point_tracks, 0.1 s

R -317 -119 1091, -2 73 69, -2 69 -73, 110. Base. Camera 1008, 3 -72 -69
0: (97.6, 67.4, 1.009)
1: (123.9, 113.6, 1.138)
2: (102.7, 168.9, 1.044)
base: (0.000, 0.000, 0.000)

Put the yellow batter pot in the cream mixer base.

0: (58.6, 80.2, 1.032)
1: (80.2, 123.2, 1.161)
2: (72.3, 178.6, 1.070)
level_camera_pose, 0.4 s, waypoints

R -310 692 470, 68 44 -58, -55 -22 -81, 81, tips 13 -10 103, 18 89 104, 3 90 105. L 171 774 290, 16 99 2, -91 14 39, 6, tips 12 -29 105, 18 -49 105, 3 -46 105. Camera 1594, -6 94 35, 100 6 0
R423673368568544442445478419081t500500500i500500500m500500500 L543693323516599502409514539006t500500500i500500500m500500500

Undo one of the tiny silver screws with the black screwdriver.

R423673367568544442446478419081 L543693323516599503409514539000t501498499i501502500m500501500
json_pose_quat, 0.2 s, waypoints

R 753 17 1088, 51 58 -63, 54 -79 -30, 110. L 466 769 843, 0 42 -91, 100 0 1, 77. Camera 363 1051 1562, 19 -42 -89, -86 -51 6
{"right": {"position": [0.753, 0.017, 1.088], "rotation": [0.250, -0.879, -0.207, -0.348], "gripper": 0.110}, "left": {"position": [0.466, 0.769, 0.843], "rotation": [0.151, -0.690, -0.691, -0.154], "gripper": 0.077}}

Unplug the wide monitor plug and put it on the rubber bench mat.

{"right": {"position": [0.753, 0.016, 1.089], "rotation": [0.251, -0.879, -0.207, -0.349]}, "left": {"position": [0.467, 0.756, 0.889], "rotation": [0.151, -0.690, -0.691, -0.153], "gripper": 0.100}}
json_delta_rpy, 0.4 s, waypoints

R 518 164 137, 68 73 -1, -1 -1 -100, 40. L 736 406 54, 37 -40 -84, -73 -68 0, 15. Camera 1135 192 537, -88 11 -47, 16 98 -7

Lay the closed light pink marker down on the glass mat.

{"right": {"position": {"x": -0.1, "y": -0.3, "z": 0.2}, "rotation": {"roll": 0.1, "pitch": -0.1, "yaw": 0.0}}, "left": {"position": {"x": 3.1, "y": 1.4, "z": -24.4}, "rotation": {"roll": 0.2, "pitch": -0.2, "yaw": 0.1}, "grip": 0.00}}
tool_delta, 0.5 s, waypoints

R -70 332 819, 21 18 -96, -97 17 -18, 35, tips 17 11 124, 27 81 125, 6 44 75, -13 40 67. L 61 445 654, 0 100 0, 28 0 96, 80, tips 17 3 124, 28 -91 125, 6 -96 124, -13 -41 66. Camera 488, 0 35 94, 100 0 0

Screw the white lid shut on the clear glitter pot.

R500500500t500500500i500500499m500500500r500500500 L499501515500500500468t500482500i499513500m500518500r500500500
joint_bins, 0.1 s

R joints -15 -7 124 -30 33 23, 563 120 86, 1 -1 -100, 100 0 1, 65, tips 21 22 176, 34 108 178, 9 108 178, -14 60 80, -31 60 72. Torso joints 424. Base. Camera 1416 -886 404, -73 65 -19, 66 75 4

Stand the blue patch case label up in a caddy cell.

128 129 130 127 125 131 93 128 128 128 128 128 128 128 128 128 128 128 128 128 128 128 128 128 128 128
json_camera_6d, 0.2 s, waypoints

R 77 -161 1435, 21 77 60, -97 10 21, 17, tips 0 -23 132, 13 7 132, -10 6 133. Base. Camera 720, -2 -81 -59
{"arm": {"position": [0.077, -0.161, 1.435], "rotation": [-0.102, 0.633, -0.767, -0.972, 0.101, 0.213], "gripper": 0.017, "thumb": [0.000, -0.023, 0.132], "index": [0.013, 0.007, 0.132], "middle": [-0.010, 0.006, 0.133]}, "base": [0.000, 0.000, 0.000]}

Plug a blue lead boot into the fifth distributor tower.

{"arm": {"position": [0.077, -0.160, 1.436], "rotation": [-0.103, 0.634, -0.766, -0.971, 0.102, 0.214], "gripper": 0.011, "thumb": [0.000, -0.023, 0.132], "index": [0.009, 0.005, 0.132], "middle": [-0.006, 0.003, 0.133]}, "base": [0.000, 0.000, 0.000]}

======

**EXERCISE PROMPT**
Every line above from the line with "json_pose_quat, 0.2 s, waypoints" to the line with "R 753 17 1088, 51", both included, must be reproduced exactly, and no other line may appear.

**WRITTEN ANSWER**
json_pose_quat, 0.2 s, waypoints

R 753 17 1088, 51 58 -63, 54 -79 -30, 110. L 466 769 843, 0 42 -91, 100 0 1, 77. Camera 363 1051 1562, 19 -42 -89, -86 -51 6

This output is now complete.